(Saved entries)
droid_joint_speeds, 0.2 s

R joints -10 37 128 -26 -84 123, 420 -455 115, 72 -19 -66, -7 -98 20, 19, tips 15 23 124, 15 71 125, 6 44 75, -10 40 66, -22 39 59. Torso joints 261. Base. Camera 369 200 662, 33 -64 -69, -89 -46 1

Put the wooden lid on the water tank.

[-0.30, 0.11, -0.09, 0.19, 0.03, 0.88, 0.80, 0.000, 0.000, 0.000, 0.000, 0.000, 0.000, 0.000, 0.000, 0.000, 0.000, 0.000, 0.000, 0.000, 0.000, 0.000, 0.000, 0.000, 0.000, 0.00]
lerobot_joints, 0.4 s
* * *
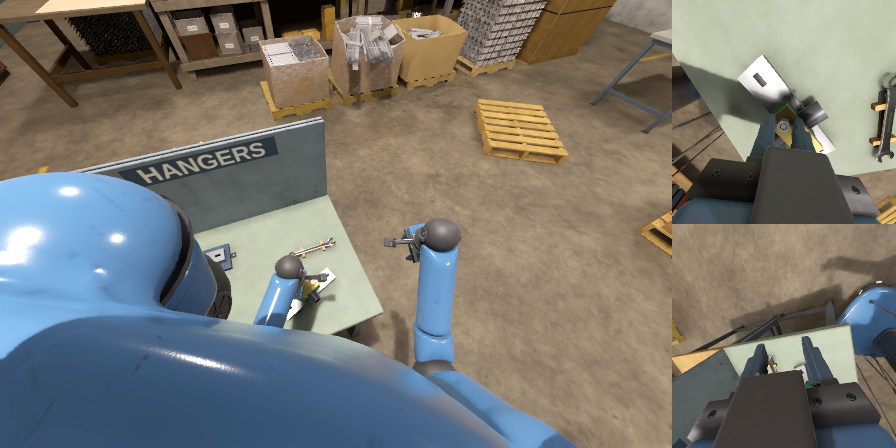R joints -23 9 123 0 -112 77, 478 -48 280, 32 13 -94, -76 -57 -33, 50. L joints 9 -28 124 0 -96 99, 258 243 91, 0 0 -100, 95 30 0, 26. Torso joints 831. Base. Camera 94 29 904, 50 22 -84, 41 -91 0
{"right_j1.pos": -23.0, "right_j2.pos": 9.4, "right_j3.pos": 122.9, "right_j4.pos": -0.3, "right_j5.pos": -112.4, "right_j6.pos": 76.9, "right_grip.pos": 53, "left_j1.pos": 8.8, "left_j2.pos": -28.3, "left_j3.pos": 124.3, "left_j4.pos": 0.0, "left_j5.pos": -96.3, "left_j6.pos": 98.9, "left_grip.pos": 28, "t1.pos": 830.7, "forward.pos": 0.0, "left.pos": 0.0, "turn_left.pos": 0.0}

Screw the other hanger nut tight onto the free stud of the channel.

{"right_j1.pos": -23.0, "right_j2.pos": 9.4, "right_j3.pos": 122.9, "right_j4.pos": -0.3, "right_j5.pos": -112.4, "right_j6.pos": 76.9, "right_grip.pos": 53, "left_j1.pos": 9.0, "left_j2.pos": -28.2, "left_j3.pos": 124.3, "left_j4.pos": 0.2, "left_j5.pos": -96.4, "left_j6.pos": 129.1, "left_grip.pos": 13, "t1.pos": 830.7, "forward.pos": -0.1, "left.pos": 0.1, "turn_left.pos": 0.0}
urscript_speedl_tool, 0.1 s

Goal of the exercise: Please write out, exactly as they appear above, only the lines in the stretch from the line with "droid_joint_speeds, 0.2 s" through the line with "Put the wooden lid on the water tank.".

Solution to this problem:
droid_joint_speeds, 0.2 s

R joints -10 37 128 -26 -84 123, 420 -455 115, 72 -19 -66, -7 -98 20, 19, tips 15 23 124, 15 71 125, 6 44 75, -10 40 66, -22 39 59. Torso joints 261. Base. Camera 369 200 662, 33 -64 -69, -89 -46 1

Put the wooden lid on the water tank.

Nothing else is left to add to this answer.